A compression joint failure's financial impact is unpredictable. It can range from thousands of dollars to tens of thousands of dollars and beyond. As such, it is critically important to develop and implement proper quality-assurance procedures. When a utility partners with contractors, this issue becomes even more paramount due to the number of external workers performing work on a facility. The specific work experience of these individuals is not known and needs to be monitored accordingly.

Managing Rapid Growth

AltaLink services about 85% of Albertans and more than half of Alberta's transmission grid, or about 12,000 km of transmission lines and nearly 300 substations. AltaLink's service territory is diverse. The facility winds through the Rocky Mountains, over the flat prairie and across heavily treed geography. Alberta is experiencing rapid growth, and with an increase in residents moving into the province, the load increases by approximately 100,000 people per year.

To meet this demand, AltaLink is investing heavily in capital projects over the next five-plus years. In fact, the utility already has a 500-kV transmission line in development and is also installing numerous large double-circuit 240-kV lines and substations. Over the last decade, AltaLink has nearly tripled its staff members with no sign of slowing down. To take on this workload, the utility has contracted out most of the new construction. Line contractors across North America are being called upon to meet this work load demand.

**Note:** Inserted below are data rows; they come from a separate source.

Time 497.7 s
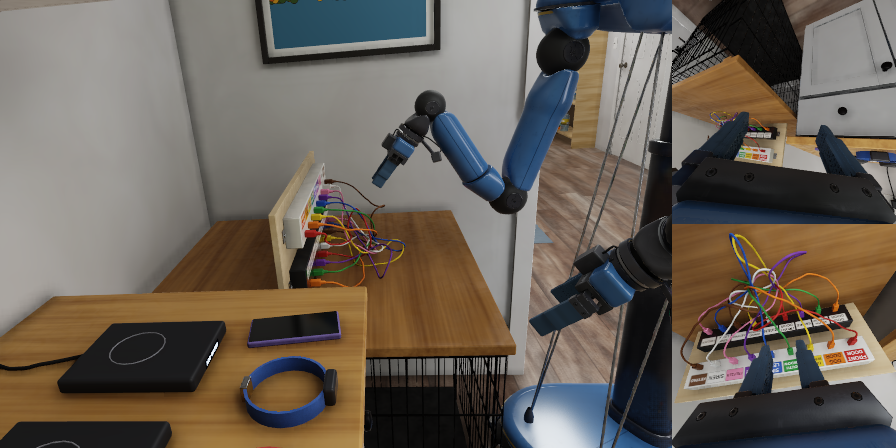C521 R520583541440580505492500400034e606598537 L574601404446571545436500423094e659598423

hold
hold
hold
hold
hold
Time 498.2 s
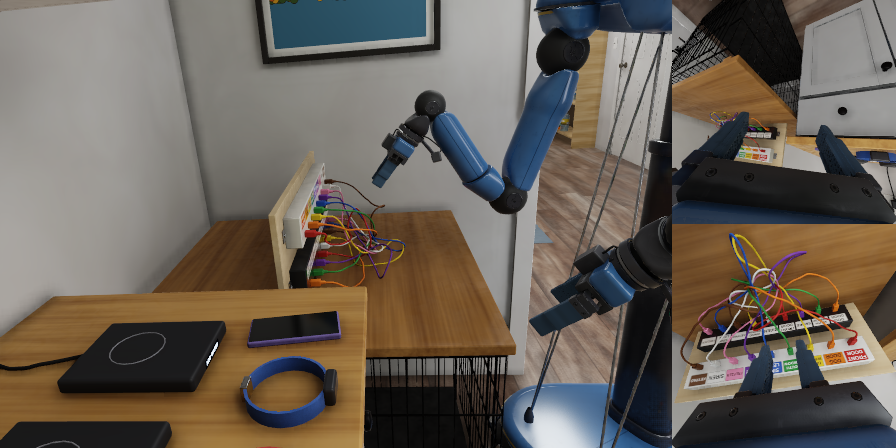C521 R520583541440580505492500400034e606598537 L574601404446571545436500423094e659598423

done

To aid the growing need for power, AltaLink is interconnecting to wind farms and independent cogenerators. In the southern part of the province, wind farms are providing green energy to AltaLink's lines. With so many independent power producers interconnected, ensuring continual power flow and reliability is always a key focus for AltaLink.

Safety and reliability is on the forefront of AltaLink's operating practice. A result of extreme weather and loading is also placing increased wear on the utility's infrastructure, bringing the demand for quality control and quality assurance to the forefront.

Inspecting the Conductor

In the past, AltaLink's technicians used gamma radiography to inspect the inner portion of compression fittings, but this method was more cumbersome and less user friendly.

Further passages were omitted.